报告摘要:It is well-known that the doubly stochastic orbit of a self-adjoint n×n matrix A coincides with the Hardy-Littlewood-Polya orbit of A. Moreover, the set of all extreme points of the doubly stochastic orbit of A coincides with the set of all matrices which are unitarily equivalent to A.In 1982, Alberti and Uhlmann asked how to formulate a variant of these results in the setting of von Neumann algebras. In 1987, Hiai obtained that the doubly stochastic orbit coincides with the Hardy-Littlewood-Polya orbit in the setting of a finite von Neumann algebra equipped with a finite faithful normal trace, and he conjectured that the assumption that the trace is finite is sharp.
In this talk, we present an answer to the problem by Alberti and Uhlmann in the setting of general semifinite von Neumann algebras.
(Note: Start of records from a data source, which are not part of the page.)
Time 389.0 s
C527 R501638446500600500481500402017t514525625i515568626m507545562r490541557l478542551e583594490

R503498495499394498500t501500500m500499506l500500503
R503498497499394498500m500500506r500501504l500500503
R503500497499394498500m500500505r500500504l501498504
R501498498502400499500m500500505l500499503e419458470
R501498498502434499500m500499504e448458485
In particular, we confirm Hiai's conjecture, and completely resolve a problem raised by Luxemburg in 1967 on the description of extreme points of the Hardy-Littlewood-Polya orbit of an integrable function on a finite measure space.
报告人简介:黄景灏,哈尔滨工业大学研究员。2013年本科毕业于中山大学bv1946伟德,2019年在澳大利亚新南威尔士大学bv1946伟德获得博士学位。主要从事非交换分析理论的研究,解决了该领域中若干公开问题,包括彻底解决了荷兰院士Luxemburg于1967年提出的轨道极端点问题,回答了德国院士Uhlmann于1982年提出的von Neumann代数中自伴算子的双随机轨道问题并证明了日本数学家Hiai的一个猜测,解决了澳大利亚院士Sukochev于30多年前提出的关于非对称空间上的保距映射的著名问题,证明了Kaftal-Weiss导子定理对任意C*代数成立等。目前,在 《Advance Mathematics》,《Journal of Functional Analysis》等国际顶级数学期刊上发表论文20多篇,被同行引用200余次。